Well, this is the sole purpose of the 'virtual' keyword. It means 'activate
dynamic binding'.

Mar 23 '07 #2

P: n/a
On Mar 23, 8:12 am, Rolf Magnus <ramag...@t-online.dewrote:
wizwx wrote:
However, if I remove the keyword "virtual" in the class
ApplicationFramework and provide a definition for customize1 and
customize2, then the customize1 and customize2 in the class
ApplicationFramework are called, instead of the ones defined in the
class MyApp.

Yes.
It seems that dynamic binding must come to play at some point. But I
don't see why this is so. Can anyone give me some helpful insight?

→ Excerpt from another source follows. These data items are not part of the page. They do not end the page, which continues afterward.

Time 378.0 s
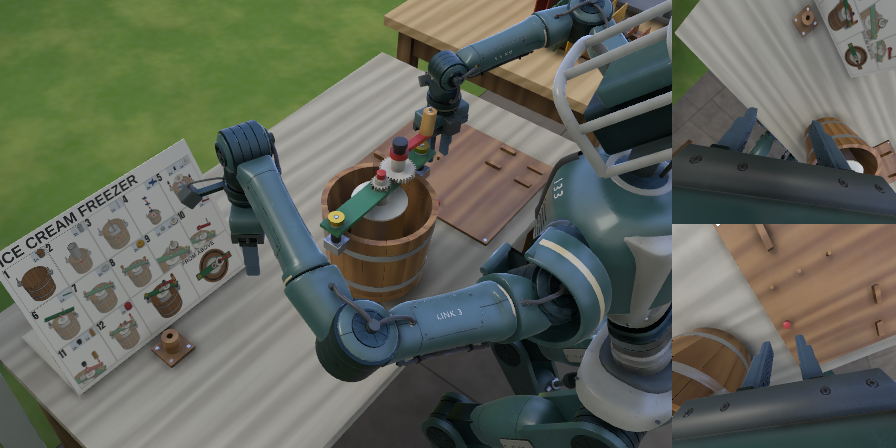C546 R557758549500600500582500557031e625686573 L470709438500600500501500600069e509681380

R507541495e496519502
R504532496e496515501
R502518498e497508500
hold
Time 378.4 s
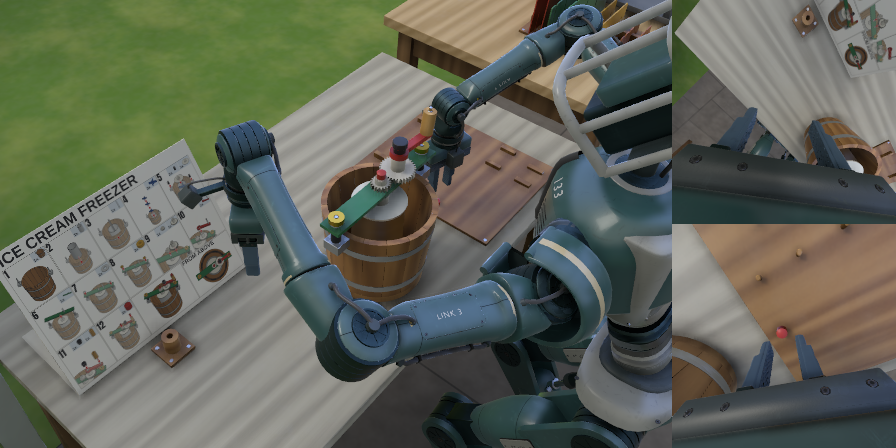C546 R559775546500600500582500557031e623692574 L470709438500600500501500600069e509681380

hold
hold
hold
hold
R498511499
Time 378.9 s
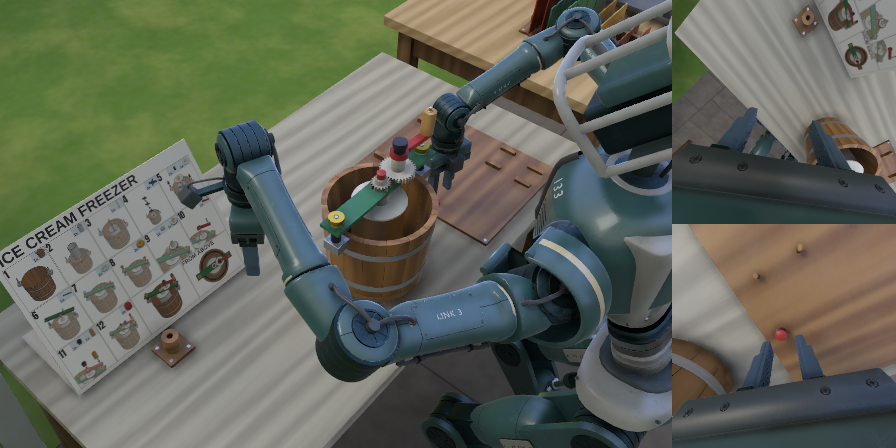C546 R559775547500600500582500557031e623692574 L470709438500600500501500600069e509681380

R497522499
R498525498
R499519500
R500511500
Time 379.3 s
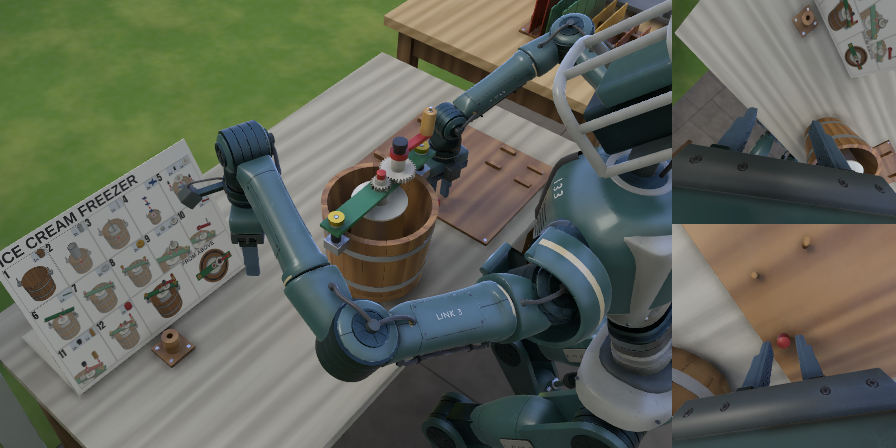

Well, this is the sole purpose of the 'virtual' keyword. It means 'activate
dynamic binding'.
Can you explain more on this? Well I agree that virtual keyword
enables dynamic binding. The typical use of virtual function is that
you call it through a base pointer/reference that actually refers to
the derived class. But in this example I don't see any pointer or
reference, that's why it confuses me.

Mar 23 '07 #3

P: n/a
On 23 Mar, 14:32, "wizwx" <wiz...@gmail.comwrote:
On Mar 23, 8:12 am, Rolf Magnus <ramag...@t-online.dewrote:
wizwx wrote:
However, if I remove the keyword "virtual" in the class
ApplicationFramework and provide a definition for customize1 and
customize2, then the customize1 and customize2 in the class
ApplicationFramework are called, instead of the ones defined in the
class MyApp.
Yes.
It seems that dynamic binding must come to play at some point. But I
don't see why this is so. Can anyone give me some helpful insight?
Well, this is the sole purpose of the 'virtual' keyword. It means 'activate
dynamic binding'.

Can you explain more on this? Well I agree that virtual keyword
enables dynamic binding. The typical use of virtual function is that
you call it through a base pointer/reference that actually refers to
the derived class. But in this example I don't see any pointer or
reference, that's why it confuses me.
It's because templateMethod() is declared in ApplicationFramework, if
the methods are not virtual it will call those functions local to the
class, but since you declared them virtual it has to take a look at
the vtable to find the method to call.

--
Erik Wikström

Mar 23 '07 #4

P: n/a
wizwx wrote:
On Mar 23, 8:12 am, Rolf Magnus <ramag...@t-online.dewrote:
>wizwx wrote:
>>However, if I remove the keyword "virtual" in the class
ApplicationFramework and provide a definition for customize1 and
customize2, then the customize1 and customize2 in the class
ApplicationFramework are called, instead of the ones defined in the
class MyApp.
Yes.
>>It seems that dynamic binding must come to play at some point. But I
don't see why this is so. Can anyone give me some helpful insight?
Well, this is the sole purpose of the 'virtual' keyword. It means 'activate
dynamic binding'.

Can you explain more on this? Well I agree that virtual keyword
enables dynamic binding. The typical use of virtual function is that
you call it through a base pointer/reference that actually refers to
the derived class. But in this example I don't see any pointer or
reference, that's why it confuses me.
When you remove virtual, the compiler uses static resolution (binding).
You are confusing pointer with dynamic binding. pointer use in
polymorphic code is a facility not a cause.

Fei
Mar 23 '07 #5

This discussion thread is closed

Replies have been disabled for this discussion.